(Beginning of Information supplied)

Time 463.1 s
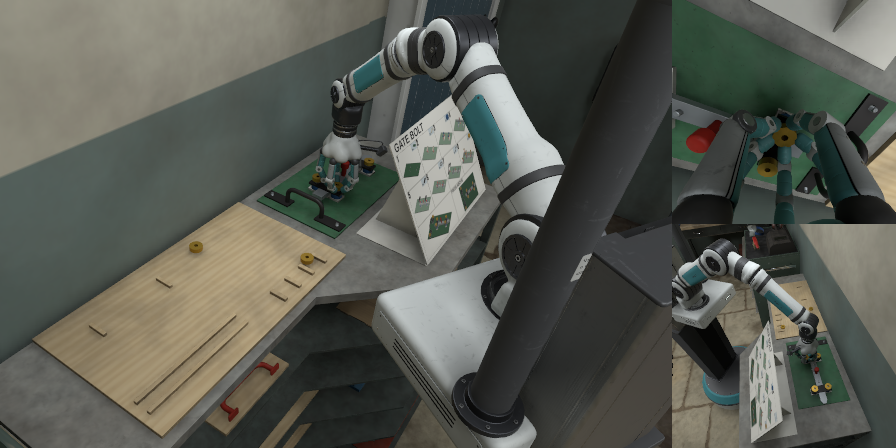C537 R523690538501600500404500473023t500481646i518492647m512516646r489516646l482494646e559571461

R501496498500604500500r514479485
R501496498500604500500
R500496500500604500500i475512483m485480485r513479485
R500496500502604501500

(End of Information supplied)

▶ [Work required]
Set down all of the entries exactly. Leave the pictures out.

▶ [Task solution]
Time 463.1 s
C537 R523690538501600500404500473023t500481646i518492647m512516646r489516646l482494646e559571461

R501496498500604500500r514479485
R501496498500604500500
R500496500500604500500i475512483m485480485r513479485
R500496500502604501500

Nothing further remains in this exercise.